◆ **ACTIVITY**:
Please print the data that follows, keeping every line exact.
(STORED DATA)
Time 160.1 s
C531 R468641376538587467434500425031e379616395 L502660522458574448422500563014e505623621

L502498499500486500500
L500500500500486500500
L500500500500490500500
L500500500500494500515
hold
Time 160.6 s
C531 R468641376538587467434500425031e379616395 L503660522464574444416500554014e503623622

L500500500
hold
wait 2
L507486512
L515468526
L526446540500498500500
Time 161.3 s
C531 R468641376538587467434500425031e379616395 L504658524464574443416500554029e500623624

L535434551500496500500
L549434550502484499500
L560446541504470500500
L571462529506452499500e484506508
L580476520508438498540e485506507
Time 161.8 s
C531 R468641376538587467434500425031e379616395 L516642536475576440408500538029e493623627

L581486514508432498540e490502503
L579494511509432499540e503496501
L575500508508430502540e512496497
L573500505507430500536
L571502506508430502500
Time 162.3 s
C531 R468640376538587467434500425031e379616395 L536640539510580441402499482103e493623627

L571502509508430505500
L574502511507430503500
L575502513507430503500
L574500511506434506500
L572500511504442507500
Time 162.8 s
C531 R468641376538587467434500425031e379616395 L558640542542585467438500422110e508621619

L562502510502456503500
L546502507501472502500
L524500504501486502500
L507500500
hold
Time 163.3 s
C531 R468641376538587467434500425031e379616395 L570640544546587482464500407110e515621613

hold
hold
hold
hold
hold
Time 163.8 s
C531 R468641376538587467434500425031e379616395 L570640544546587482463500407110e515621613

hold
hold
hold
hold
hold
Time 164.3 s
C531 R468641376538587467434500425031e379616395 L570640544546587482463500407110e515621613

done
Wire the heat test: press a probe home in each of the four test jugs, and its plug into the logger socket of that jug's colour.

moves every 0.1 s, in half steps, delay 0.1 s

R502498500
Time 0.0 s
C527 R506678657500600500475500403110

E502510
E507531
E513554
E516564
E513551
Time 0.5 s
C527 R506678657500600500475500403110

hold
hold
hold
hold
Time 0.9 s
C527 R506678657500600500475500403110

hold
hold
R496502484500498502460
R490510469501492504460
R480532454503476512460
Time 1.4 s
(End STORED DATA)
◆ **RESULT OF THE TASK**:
Time 160.1 s
C531 R468641376538587467434500425031e379616395 L502660522458574448422500563014e505623621

L502498499500486500500
L500500500500486500500
L500500500500490500500
L500500500500494500515
hold
Time 160.6 s
C531 R468641376538587467434500425031e379616395 L503660522464574444416500554014e503623622

L500500500
hold
wait 2
L507486512
L515468526
L526446540500498500500
Time 161.3 s
C531 R468641376538587467434500425031e379616395 L504658524464574443416500554029e500623624

L535434551500496500500
L549434550502484499500
L560446541504470500500
L571462529506452499500e484506508
L580476520508438498540e485506507
Time 161.8 s
C531 R468641376538587467434500425031e379616395 L516642536475576440408500538029e493623627

L581486514508432498540e490502503
L579494511509432499540e503496501
L575500508508430502540e512496497
L573500505507430500536
L571502506508430502500
Time 162.3 s
C531 R468640376538587467434500425031e379616395 L536640539510580441402499482103e493623627

L571502509508430505500
L574502511507430503500
L575502513507430503500
L574500511506434506500
L572500511504442507500
Time 162.8 s
C531 R468641376538587467434500425031e379616395 L558640542542585467438500422110e508621619

L562502510502456503500
L546502507501472502500
L524500504501486502500
L507500500
hold
Time 163.3 s
C531 R468641376538587467434500425031e379616395 L570640544546587482464500407110e515621613

hold
hold
hold
hold
hold
Time 163.8 s
C531 R468641376538587467434500425031e379616395 L570640544546587482463500407110e515621613

hold
hold
hold
hold
hold
Time 164.3 s
C531 R468641376538587467434500425031e379616395 L570640544546587482463500407110e515621613

done
Wire the heat test: press a probe home in each of the four test jugs, and its plug into the logger socket of that jug's colour.

moves every 0.1 s, in half steps, delay 0.1 s

R502498500
Time 0.0 s
C527 R506678657500600500475500403110

E502510
E507531
E513554
E516564
E513551
Time 0.5 s
C527 R506678657500600500475500403110

hold
hold
hold
hold
Time 0.9 s
C527 R506678657500600500475500403110

hold
hold
R496502484500498502460
R490510469501492504460
R480532454503476512460
Time 1.4 s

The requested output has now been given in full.